Nous baissons tous la tête et à un signe de lui, nous pénétrons dans la salle de torture. La torture mathématique. Car cette heure est une succession de secondes terrorisées qui s’étirent à l’infini… Il hurle, il se démène et nous croyons voir un démon s’agiter sur l’estrade et tracer d’une craie hésitante -et qui crisse et souvent se casse-, des signes cabalistiques que personne ne comprend plus. Quand il se retourne et interroge un élève sur une de ces formules mystérieuses, -d’une règle dressée-, nous ne voyons pas son regard derrière les épaisses lunettes de soleil qu’il porte depuis quelques temps sur le nez et toute la rangée se lève, comme un seul homme, pour tenter de répondre… Sa voix tonne et sa barbe est devenue maussade et sale par endroits. Ses épaules se sont voûtées et le tremblement qui agite sa main nous terrorise autant qu’il nous navre. Je ne comprends plus rien de ce qu’il enseigne à tâtons presque et toujours d’une voix de tonnerre. Cette voix qui gronde et parfois se brise, je ne la reconnais plus et elle terrifie mon cœur de petite fille.
Un matin de la fin de ma cinquième, Monsieur Martel se dresse devant moi alors que j’aligne, au hasard des pages de mon cahier, des formules mathématiques qui pour moi n’ont plus de sens. Je suis dans la contrainte et l’évitement. Juste occupée à ne pas croiser son regard que j’imagine terrible derrière le noir de ses lunettes. Je sursaute et me fige quand il abat sa règle sur ma table en criant mon prénom de sa voix de stentor. Et je sens tout à coup couler dans ma culotte et aussi sur mes cuisses tétanisées et le long du bois de ma chaise d’écolière, ce premier sang de ma vie de femme.
J’ai 20 ans à présent et je suis en licence d’espagnol, face à une série de dictons qu’il me faut traduire. L’un d’eux me fait revenir 8 ans en arrière et me fige : « La letra con sangre entra »… littéralement, la lettre entre par le sang. Que l’on pourrait traduire par « on n’apprend rien sans peine… » Je souris, navrée. Je pense à mon professeur de mathématiques. À l’homme chaleureux qu’il a été. Au professeur exécré qu’il est devenu ensuite. Je repense à la carrière de professeur d’espagnol aussi que je veux résolument embrasser… par défaut.

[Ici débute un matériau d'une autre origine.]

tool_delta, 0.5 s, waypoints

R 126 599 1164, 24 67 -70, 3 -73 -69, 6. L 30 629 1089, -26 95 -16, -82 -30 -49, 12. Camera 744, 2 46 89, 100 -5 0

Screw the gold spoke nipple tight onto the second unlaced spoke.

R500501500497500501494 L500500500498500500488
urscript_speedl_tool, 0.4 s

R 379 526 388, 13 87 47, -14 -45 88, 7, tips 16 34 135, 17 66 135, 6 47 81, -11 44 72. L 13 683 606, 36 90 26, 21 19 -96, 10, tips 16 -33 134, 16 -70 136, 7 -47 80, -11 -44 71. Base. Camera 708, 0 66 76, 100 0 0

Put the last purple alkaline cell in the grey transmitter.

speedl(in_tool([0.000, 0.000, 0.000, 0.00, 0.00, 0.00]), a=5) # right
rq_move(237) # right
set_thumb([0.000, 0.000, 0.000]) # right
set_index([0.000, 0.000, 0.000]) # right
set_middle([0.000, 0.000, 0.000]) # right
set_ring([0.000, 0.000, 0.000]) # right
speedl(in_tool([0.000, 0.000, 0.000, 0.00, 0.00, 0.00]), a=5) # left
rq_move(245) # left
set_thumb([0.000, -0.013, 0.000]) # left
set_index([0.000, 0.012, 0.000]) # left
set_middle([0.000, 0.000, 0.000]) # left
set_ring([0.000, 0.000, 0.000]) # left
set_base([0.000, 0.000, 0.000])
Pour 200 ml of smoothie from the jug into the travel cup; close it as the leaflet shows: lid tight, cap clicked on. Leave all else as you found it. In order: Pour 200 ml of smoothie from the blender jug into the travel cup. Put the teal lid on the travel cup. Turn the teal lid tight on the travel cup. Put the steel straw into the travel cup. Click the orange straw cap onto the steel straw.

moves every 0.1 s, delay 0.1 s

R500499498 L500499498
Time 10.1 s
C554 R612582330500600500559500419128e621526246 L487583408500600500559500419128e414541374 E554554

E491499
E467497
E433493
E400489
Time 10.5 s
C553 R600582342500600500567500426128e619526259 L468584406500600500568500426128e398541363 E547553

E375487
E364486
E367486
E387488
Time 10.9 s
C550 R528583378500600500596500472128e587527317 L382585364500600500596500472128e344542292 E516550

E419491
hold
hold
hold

J’ai 60 ans maintenant. Je suis ménopausée depuis peu et il fait nuit noire, encore une fois, je me retourne et me tourne dans mes draps échauffés et ne trouve pas le sommeil. Je suis insomniaque depuis quelques mois. Je me désole et m’angoisse d’avoir à me lever tout à l’heure, sans avoir fermé l’œil. Je vais devoir affronter mes élèves avec au fond des yeux, sur mes épaules voûtées, au bout de mes doigts qui tremblent aussi, une fatigue qui me foudroie. Qui m’annihile.
Rien. Je ne suis plus rien. Une pauvre petite chose brisée qui ne supporte plus ni les bruits, ni la lumière du jour. Je vais encore devoir cacher mes yeux ravagés de fatigue derrière des lunettes de soleil pour aller faire cours.
Et soudain, je pense à Monsieur Martel. Gérard.
Je n’ai rien à lui pardonner, le pauvre, mais comme je le comprends à présent !
1 et 1 font de nouveau 2 sur la trame organisée de la nuit étoilée et dans mon cœur navré.